Há algumas semanas participei de uma reunião de briefing para o desenvolvimento de uma nova identidade visual para uma empresa que está se propondo a trazer uma nova abordagem para o segmento de seguros. Em algum momento a conversa foi para um lado que eu não esperava. Os proprietários da empresa e potenciais clientes começaram a conversar com o meu chefe sobre aviões, helicópteros e carros importados. Por não conhecer muito desses produtos, permaneci calado e na posição de observador. A conclusão da conversa foi bem simples: nós nos sentimos mais seguros dirigindo um carro do que pilotando um avião, mesmo que comprovadamente o avião seja mais seguro. Eu fiquei me perguntando quais eram os motivos.
Cheguei a minha conclusão: o ser humano tem complexo de Deus. No carro, importado ou não, nós estamos no controle. No avião, nós somos apenas passageiros. Comecei a entender que essa era uma ótima metáfora para a vida. A vida é um avião e nós somos apenas os tripulantes. Mesmo que seja instintivo, é preciso compreender que controle é uma coisa que não existe, principalmente no século 21. Bauman, dos mais lúcidos sociólogos do seu tempo, definiu a nossa modernidade como líquida. As relações, as pessoas, o mundo é fluído e incontrolável. E aqui está o grande paradoxo do mercado atual. O empresário da geração passada foi ensinado a ter o controle, a verdade e as respostas todas ao seu lado. Vivemos em meio a empresas que não conseguem conviver com dúvidas, incertezas e questionamentos. Isso cria uma realidade onde a credibilidade e o engajamento não existem mais. Seguem alguns problemas que várias corporações estão vivendo: falta de fidelidade dos seus clientes, alta rotatividade de colaboradores, líderes incapazes e pouco empáticos, alta frequência de atritos internos e mau desempenho na ponta.

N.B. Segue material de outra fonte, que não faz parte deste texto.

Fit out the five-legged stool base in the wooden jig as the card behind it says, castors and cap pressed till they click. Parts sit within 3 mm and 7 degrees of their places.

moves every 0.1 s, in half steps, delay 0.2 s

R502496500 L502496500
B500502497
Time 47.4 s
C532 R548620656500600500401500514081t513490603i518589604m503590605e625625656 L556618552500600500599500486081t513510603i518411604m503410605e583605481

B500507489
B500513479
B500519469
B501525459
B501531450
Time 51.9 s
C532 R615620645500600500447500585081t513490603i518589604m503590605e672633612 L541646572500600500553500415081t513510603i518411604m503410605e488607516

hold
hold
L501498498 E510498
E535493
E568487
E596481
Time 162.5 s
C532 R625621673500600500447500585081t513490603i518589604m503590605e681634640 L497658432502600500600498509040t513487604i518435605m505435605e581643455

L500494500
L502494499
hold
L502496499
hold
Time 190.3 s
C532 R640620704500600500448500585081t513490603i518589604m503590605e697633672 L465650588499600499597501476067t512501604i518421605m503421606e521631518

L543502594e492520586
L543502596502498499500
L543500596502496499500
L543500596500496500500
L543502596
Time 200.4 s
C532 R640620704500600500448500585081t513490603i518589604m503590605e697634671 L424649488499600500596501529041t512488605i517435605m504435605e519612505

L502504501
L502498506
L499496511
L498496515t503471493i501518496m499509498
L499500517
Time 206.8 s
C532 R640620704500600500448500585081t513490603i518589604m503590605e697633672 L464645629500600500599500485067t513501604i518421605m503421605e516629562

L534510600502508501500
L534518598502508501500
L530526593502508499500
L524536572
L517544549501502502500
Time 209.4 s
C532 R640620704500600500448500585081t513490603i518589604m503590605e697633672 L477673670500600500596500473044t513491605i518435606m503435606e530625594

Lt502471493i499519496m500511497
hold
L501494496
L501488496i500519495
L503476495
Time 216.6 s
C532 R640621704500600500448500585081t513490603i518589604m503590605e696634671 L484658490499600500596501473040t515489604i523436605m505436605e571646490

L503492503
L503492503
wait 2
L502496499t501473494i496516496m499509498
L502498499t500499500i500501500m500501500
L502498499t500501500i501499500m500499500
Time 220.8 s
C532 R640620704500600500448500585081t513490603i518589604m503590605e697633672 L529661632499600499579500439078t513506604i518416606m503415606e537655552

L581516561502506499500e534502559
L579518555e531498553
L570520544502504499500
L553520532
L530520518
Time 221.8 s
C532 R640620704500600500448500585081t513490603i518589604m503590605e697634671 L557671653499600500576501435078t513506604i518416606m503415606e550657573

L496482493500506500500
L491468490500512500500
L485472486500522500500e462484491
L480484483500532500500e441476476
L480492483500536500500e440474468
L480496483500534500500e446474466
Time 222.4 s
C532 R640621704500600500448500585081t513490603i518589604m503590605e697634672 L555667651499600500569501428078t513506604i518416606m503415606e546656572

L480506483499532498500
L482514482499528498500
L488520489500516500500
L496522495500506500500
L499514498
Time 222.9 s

Segundo pesquisa da Nielsen de 2018, a taxa de mortalidade dos lançamentos da indústria de bens de consumo rápido é superior a 80%. Isso significa que a cada 100 produtos lançados de grandes marcas que nós conhecemos da tv, 80 são jogados no lixo. E eu tenho uma outra novidade, isso só tende a piorar. Porque as pessoas que tem o maior poder de consumo atualmente já têm opções demais. É preciso criar algo que vá além do benefício funcional do produto. A pirâmide de Maslow mudou! Nós, seres humanos, não nos contentamos mais com a satisfação de nossas necessidades básicas, como segurança, sobrevivência e autoestima. A busca hoje é por propósito e construção de comunidades.
Construir um norte que faça sentido, fazer com que essa direção se manifeste para todas as pessoas que estão em volta da sua organização, conscientizar os líderes da empresa e fazer com que essa cadeia se manifeste em forma de cultura, só será possível se os empresários começarem a olhar para dentro e reconhecer que algo está errado. Como já disse o também sociólogo Jesse Souza, “quem não sabe quem é, nunca aprende. Quem nunca aprende, repete”.